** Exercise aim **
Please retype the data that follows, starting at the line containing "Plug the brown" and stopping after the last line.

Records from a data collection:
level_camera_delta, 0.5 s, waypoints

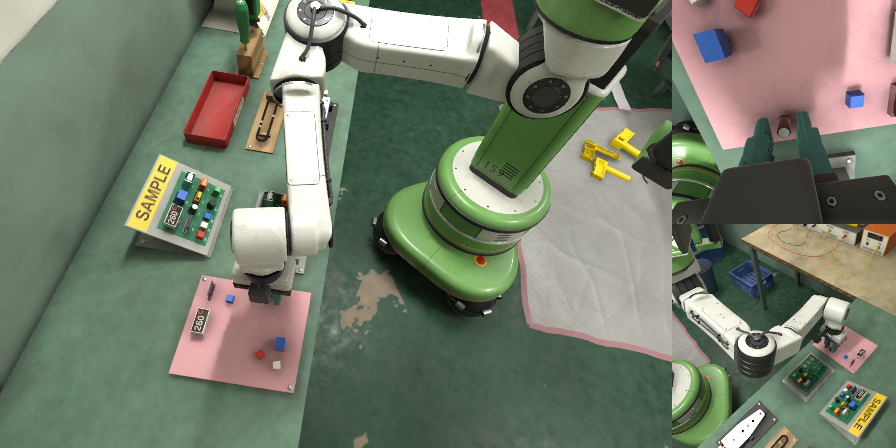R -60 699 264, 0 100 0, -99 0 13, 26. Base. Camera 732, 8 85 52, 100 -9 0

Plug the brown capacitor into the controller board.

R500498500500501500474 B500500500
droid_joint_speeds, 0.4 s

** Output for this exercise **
Plug the brown capacitor into the controller board.

R500498500500501500474 B500500500
droid_joint_speeds, 0.4 s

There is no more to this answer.